When a Bosch dishwasher quits mid-cycle and flashes a code, it’s handing you a diagnosis. A couple of these have real homeowner checks worth trying first. Most point at something a tech needs to handle. Here are the ones we see most, and the honest line between “try this” and “call someone.”
E24: it didn’t drain
E24 is the most common Bosch code we get called on. Two things to check yourself before anyone comes out.
The filter. Pull the lower rack, unscrew the cylindrical filter at the bottom of the tub, and lift out the flat mesh screen under it. Clean out any debris, grease, or glass, and run a short cycle. For most people, this is where E24 begins and ends.
The drain hose. It runs from the pump to your sink drain or disposal and needs a high loop or air gap to stop siphoning. If a disposal went in recently, confirm the knockout plug got removed from the inlet. Both are visual, no-tool checks.

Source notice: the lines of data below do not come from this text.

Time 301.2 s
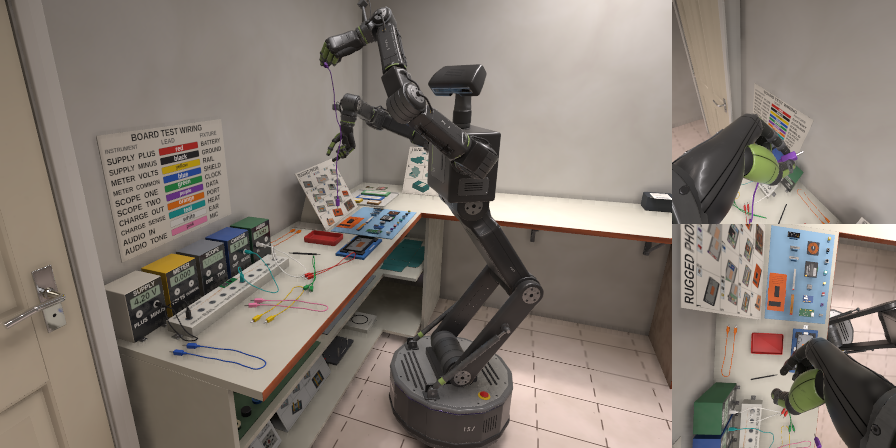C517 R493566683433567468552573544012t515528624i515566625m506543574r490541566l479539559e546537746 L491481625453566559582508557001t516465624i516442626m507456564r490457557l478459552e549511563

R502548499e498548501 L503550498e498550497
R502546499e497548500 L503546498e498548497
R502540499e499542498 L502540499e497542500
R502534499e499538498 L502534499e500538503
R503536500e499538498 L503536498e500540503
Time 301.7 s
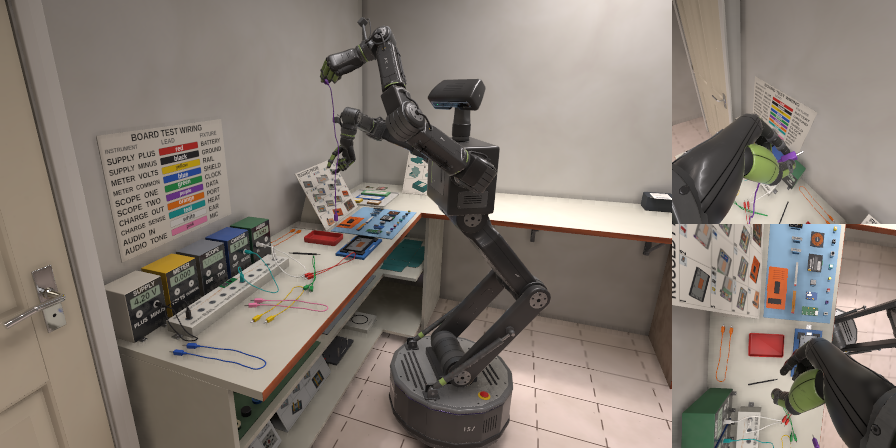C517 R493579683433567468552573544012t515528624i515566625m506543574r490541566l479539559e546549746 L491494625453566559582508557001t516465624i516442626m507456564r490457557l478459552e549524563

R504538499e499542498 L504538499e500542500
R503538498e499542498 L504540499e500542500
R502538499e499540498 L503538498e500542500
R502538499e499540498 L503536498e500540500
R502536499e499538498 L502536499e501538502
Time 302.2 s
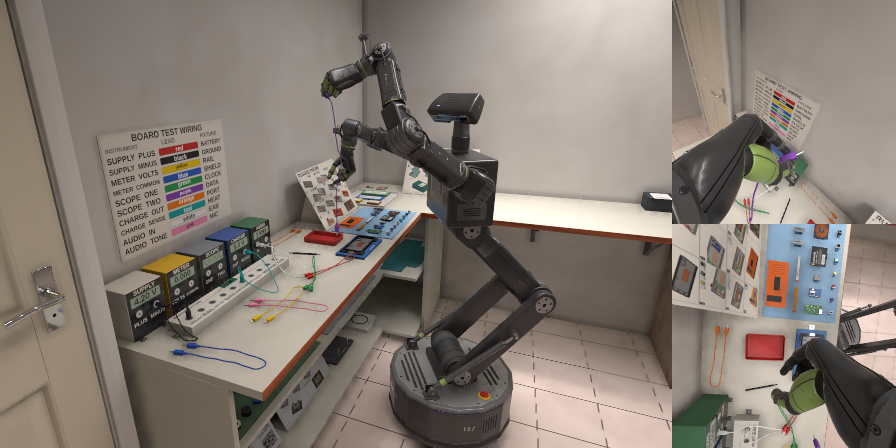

Filter clean and hose fine but E24 persists? The drain pump is the likely culprit, and reaching it means laying the machine on its back and getting into the internals. That’s a tech job, and attempting it blind usually costs more than the service call would have.
E15: water in the base pan
E15 fires Bosch’s AquaStop protection when water hits the base pan. One thing to try: pull the unit out, tilt it back about 45 degrees, and let the standing water drain. Once the float switch resets, the code may clear.
If it keeps returning, there’s an active leak. Give the door gasket a look for cracks or debris and wipe it down. But tracing the real source (gasket, hose connection, inlet valve, spray arm) is diagnostic work, and getting it wrong means more water damage and a bigger bill. A tech pulls the unit, checks the base, and finds the leak properly. Don’t keep running it in the meantime.
E09: heating element fault
E09 means the board isn’t seeing the right signal from the heating-element circuit. Could be a burned-out element, a failed NTC temperature sensor, or a loose connection. Sorting out which one needs a multimeter and the expected resistance values for your exact model. There’s no safe home check here. Electrical testing on an unfamiliar machine leads to a wrong diagnosis more often than a fix, and the wrong part is wasted money. A tech tests the element and sensor, confirms it, and replaces the right one.
E22, E18, and the rest
E22 is a circulation fault, usually the same clogged filter behind E24. Clean it the same way. E18 is a water-supply issue: check that the valve under the sink is fully open. If pressure’s normal and the valve’s open, the inlet valve screen may be clogged or the valve is failing, which is a parts repair.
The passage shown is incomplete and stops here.